The camera moved to a close-up of two new faces. An impromptu interview was being staged. These two non-Belles sported pony tails and calculated casual attire, and they were gleeful. They could have been Belles, Molly thought.

 

"O.K. I’m cool, and she’s gay." Or did she say, this is Gaye. Well, G. was holding heavy books and a lightweight Cosmopolitan magazine, Molly noted.

 

"And here we have a Cosmo Woman."

 

"No, someone gave it to me on the Metro!"

 

"And what else do you have there?"

 

G. picked up a gallon jug of Almaden from somewhere behind her.

 

"Oh, this is wine—but don’t ever buy this wine. Wait and buy the wine I will be importing from Tuscany!"

 

"Can you believe this gal? So young and her own business already. How old are you?"

 

G. answered brightly that she was 22. She added that she was going to have a home in Florence, in Los Angeles, and in New York.

 

"And she’s going to marry Roger!" Static.
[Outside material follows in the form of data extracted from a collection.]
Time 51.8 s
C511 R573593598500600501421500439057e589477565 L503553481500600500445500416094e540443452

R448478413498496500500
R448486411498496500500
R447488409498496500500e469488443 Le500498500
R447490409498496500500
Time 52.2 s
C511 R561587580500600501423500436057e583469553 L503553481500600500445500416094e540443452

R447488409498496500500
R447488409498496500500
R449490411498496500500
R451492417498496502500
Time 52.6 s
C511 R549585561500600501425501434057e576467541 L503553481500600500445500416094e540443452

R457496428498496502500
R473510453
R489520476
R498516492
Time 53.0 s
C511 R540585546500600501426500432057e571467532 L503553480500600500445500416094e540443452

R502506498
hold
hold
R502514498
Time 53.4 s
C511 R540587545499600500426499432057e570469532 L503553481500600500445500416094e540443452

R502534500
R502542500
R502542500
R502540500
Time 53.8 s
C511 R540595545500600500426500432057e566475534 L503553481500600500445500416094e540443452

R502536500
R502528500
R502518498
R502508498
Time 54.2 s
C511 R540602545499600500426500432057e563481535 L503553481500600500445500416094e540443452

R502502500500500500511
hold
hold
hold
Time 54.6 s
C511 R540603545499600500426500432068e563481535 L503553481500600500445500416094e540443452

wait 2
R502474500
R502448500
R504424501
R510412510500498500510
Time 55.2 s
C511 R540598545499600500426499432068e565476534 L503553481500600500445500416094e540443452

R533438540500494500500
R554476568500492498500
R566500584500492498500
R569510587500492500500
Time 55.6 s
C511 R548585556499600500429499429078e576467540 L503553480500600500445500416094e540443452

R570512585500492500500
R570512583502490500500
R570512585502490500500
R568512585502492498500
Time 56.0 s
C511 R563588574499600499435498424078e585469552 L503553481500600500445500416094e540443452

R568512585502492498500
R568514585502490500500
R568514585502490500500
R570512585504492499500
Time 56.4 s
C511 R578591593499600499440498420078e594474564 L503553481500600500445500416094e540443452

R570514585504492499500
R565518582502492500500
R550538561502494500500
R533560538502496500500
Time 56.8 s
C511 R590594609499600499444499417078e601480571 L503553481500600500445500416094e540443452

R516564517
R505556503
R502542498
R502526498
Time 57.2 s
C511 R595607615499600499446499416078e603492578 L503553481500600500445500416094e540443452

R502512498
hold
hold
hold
Well, guess that answered the gay/Gaye question, Molly mused. She leaned towed the screen and said quietly: Where did you go? Abruptly, the video responded with a voice announcing, "We’re in Claire’s room now. Tell us about it, Claire!"

 

Paul McCartney was singing. Love doesn’t come in a minute. Sometimes it doesn’t come at all. Molly asked nicely of the unseen Claire: Did love come? At age 42 are you going to your son’s graduation or to Club Med?

 

Claire informed Molly: "Here are the photographs of my friends; here’s the view from my window (the camera reeled recklessly between the pond and a distant chapel). Here is my closet, and here’s my poster from Australia!

 

Static. And then, "This is the outside of my dorm. The End!"

 

Molly stared at the burbling static for a moment before the remote silenced it. She wondered if Claire had visited Australia again, if Gaye was under the Tuscan sun, if Sarah was somewhere still singing and still wondering what ever happened to her Belles video.

 

The logs were all but consumed—Ah, the smoldering embers remain, Molly noticed. She smiled, at her own memory of a college campus in spring, chance meetings arriving on time, desultory days when dreams slumbered, frosty mornings running for a train, an interview, a trip. Scarlet O’Hara at the Outer Banks, a ball gown, sorting and selecting assorted roads offered up to her over the decades since she’d travelled from youth.

 

She poked and prodded at the fire, and tossed in wadded balls of yesterday’s newspaper-- cheating, she always thought--before layering on the last of the wood she’d gathered in before the storm hit.

 

She felt her breath expanding beneath a shrinking ache in her chest. Her journey was unfinished. No rush. She’d make a nice salad and eat before the fire. It would warm her. She’d read a book. There would be time tomorrow to clean the kitchen. There would be time to decide on coffee cups, get a new job. There would be time to plan the dinner party, with candles. She wished she could send Sarah an invitation.